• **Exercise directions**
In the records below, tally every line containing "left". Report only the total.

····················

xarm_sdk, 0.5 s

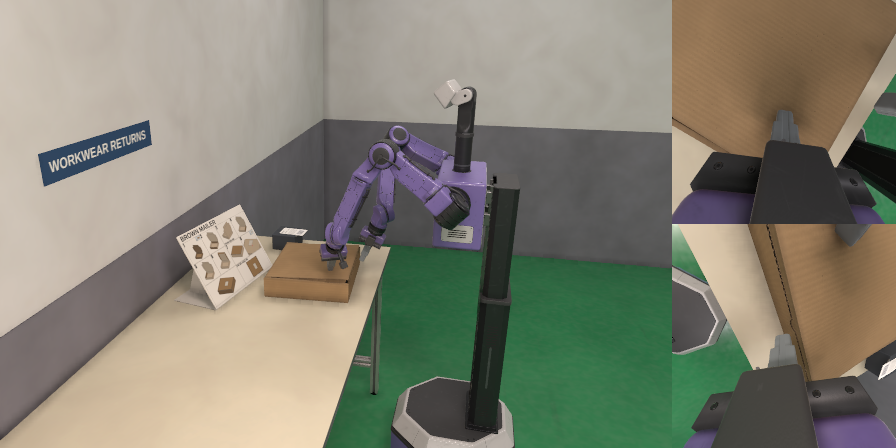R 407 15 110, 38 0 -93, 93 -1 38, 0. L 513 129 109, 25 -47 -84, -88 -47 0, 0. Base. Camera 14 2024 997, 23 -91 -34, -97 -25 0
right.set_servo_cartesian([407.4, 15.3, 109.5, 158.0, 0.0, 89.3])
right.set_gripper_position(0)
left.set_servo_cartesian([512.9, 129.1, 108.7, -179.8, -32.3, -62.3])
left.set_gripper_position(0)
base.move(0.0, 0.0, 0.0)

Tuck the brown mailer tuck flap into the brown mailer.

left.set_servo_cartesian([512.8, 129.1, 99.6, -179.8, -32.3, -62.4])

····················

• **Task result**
3